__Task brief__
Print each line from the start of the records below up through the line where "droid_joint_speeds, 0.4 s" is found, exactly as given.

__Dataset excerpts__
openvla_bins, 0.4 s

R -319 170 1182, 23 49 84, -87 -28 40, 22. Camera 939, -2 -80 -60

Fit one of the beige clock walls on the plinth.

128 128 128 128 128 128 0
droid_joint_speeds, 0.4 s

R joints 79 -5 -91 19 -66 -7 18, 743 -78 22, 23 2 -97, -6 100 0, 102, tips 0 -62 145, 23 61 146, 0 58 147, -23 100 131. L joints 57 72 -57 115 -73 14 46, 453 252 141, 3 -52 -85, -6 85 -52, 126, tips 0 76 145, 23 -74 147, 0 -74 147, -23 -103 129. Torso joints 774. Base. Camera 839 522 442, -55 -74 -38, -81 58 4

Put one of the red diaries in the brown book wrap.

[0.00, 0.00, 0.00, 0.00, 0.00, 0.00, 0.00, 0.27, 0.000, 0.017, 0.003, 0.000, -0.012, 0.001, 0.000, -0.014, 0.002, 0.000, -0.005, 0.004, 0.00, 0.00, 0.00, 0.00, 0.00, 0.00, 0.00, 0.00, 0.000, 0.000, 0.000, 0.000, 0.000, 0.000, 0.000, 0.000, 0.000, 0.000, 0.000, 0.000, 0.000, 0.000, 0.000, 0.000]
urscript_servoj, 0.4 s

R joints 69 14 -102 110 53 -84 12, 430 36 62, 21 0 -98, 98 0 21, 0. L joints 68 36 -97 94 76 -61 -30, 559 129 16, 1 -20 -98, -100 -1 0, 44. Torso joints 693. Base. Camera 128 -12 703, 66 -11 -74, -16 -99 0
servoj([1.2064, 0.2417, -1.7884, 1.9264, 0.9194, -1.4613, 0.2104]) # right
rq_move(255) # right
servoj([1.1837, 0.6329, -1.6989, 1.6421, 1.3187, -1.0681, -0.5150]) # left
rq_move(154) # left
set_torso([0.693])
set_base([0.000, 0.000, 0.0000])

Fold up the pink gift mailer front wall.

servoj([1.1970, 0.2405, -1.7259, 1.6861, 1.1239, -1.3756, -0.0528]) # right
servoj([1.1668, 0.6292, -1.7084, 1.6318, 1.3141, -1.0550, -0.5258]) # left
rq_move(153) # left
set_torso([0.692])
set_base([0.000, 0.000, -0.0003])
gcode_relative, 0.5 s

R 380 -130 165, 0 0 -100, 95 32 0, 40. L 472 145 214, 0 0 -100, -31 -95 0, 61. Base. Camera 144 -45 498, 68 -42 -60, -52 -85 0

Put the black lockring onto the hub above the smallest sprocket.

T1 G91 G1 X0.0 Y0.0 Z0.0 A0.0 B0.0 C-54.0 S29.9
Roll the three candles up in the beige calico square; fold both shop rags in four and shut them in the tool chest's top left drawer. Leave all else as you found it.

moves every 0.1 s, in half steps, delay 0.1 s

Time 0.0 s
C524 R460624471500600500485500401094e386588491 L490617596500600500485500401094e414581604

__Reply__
openvla_bins, 0.4 s

R -319 170 1182, 23 49 84, -87 -28 40, 22. Camera 939, -2 -80 -60

Fit one of the beige clock walls on the plinth.

128 128 128 128 128 128 0
droid_joint_speeds, 0.4 s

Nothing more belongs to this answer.